Shortly after 9:40 p.m., John became disoriented and his plane entered a downward spiral.

“He should not have gone up that night,” Gillon tells PEOPLE. “At the first sign of danger, he should have done what a lot of pilots did that night and flew inland, away from the ocean, spend the night somewhere and then pick up the next morning.”

 

Members of the Kennedy and Bessette families embrace at the stern of the Coast Guard ship Sanibel as they prepare to travel to the U.S.S. Briscoe on July 22, 1999, for the burial at sea of John F. Kennedy Jr., Carolyn Bessette Kennedy and Lauren Bessette's ashes

“It was [John’s] poor judgment that led to his death and the death of his wife and his sister-in-law, and there’s no way around that. John bears the responsibility of his recklessness that night and John alone,” Gillon says. “That is not easy for me to say, but when I wrote this book I decided my responsibilities as a historian superseded my responsibilities as a friend. The historical truth is what it is.”

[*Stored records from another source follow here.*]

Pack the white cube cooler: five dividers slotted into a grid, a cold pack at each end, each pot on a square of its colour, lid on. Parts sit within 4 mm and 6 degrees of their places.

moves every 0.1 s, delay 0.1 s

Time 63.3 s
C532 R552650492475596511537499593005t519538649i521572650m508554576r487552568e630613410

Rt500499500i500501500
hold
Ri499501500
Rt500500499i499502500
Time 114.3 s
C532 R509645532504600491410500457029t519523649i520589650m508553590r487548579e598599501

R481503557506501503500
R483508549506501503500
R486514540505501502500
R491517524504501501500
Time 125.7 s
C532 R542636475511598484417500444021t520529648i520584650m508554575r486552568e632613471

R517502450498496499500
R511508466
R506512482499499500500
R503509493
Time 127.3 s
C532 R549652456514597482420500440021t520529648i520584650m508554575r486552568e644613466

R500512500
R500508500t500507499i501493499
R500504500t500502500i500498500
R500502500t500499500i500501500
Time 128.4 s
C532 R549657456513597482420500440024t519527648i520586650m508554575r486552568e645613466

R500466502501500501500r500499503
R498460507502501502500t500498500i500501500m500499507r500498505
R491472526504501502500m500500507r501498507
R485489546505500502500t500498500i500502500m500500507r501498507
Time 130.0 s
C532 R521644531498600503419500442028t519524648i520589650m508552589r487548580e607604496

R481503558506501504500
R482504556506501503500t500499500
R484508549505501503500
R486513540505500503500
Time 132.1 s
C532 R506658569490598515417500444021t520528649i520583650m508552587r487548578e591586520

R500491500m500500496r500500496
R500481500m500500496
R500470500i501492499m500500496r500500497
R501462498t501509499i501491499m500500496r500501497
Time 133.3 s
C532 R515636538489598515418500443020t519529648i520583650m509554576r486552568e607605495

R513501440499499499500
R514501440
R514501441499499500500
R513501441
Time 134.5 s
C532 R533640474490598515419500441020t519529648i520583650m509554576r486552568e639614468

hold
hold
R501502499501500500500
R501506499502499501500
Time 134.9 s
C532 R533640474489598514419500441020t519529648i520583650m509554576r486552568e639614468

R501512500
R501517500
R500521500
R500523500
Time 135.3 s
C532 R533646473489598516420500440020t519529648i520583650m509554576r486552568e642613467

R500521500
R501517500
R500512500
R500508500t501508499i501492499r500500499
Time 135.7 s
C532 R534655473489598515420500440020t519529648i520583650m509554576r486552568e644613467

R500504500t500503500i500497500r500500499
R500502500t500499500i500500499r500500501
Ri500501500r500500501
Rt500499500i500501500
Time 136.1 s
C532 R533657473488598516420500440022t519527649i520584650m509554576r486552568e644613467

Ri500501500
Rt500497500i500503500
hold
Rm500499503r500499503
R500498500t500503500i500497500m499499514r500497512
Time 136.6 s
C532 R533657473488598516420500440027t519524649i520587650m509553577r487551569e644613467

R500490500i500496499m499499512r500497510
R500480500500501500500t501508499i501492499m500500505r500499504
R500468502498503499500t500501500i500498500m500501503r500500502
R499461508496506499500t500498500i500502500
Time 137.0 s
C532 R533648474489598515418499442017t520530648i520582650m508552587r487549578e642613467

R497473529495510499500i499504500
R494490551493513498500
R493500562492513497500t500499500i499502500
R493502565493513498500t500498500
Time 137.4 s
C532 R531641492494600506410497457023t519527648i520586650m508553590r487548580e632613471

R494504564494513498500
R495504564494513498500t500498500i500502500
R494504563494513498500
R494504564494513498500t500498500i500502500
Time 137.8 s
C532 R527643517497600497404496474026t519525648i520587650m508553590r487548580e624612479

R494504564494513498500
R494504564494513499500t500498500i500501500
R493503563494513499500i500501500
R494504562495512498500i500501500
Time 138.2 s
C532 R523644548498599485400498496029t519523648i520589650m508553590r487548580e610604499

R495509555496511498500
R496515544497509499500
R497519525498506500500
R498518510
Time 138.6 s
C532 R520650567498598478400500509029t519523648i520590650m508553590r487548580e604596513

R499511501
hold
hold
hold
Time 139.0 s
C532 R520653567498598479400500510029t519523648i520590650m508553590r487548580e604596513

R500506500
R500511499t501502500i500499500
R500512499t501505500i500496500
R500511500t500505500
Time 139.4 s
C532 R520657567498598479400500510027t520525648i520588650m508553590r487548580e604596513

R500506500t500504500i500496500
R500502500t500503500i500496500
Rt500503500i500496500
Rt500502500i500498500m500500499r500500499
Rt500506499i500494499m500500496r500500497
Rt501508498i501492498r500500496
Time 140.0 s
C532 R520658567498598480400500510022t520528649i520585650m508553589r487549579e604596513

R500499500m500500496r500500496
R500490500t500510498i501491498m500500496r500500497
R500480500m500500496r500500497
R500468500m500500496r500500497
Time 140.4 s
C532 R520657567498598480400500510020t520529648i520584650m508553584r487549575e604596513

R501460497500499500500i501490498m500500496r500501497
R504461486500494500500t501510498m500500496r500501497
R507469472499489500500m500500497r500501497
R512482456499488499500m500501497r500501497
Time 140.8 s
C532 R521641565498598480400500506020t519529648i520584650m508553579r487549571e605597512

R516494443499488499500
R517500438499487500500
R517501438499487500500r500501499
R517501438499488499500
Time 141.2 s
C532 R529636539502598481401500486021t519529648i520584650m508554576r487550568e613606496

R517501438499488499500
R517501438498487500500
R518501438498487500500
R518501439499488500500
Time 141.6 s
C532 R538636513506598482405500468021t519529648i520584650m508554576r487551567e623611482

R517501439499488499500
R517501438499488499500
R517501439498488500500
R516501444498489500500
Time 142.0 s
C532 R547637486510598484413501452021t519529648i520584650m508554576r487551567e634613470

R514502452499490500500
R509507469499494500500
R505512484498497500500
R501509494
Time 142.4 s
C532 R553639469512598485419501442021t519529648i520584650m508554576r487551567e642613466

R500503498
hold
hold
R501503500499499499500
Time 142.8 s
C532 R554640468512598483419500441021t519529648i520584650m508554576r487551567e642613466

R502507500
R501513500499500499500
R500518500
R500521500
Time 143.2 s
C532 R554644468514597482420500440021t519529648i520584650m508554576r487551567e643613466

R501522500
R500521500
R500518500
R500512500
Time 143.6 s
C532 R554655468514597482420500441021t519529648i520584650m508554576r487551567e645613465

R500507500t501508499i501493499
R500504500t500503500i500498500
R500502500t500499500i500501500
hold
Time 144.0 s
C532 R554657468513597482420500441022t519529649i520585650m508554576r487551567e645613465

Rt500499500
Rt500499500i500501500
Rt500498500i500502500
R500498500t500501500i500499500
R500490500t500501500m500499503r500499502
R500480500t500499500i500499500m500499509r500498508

As part of his research, Gillon explored the multiple traumas that John survived in his young life and interviewed a psychologist at Columbia University who specialized in trauma.

“John experienced more death in his brief life than most people do,” Gilllon notes: his father’s assassination as the nation’s 35th president but also the killing of his uncle Robert Kennedy, among others.

 

“When you think about the trauma that John had, it’s not just his father’s assassination, it’s his uncle [RFK] who became like a father figure, and then Aristotle Onassis, who was his stepfather,” Gillon says. “The trauma is compounded by the fact that John leaves the only house he ever knew, the White House; they moved to four different homes in the year after the assassination. And then there’s the Secret Service, a constant reminder of what happened to his father and that his own life might also be in danger.”

In speaking to the psychologist, Gillon hoped to understand how it may have affected John.

“What I learned was that one of the ways people respond to that type of trauma is to seek out danger,” he says. “Because they realize life can be snuffed out at any minute, they want to live life to the fullest. At the same time, they’re drawn to danger and the possibility of further trauma.”

From left: John F. Kennedy Jr. and Carolyn Bessette Kennedy
From left: John F. Kennedy Jr. and Carolyn Bessette Kennedy
JUSTIN IDE/GETTY

John, according to GIllon, “had escaped death and danger so many times. … I think John just always believed something was going to save him, but it just didn’t that night.”

Gillon stresses the purpose was not to psychoanalyze John but to better understand him.

“It’s just one possibility among many,” he says.

 

Now that so much time has passed, Gillons hopes his book will bring new understanding to John’s complex life.

“He will always be remembered for the promise that went unfulfilled,” says Gillon.

John, he says, should “be remembered for who he was: a complicated and an extraordinarily decent human being.”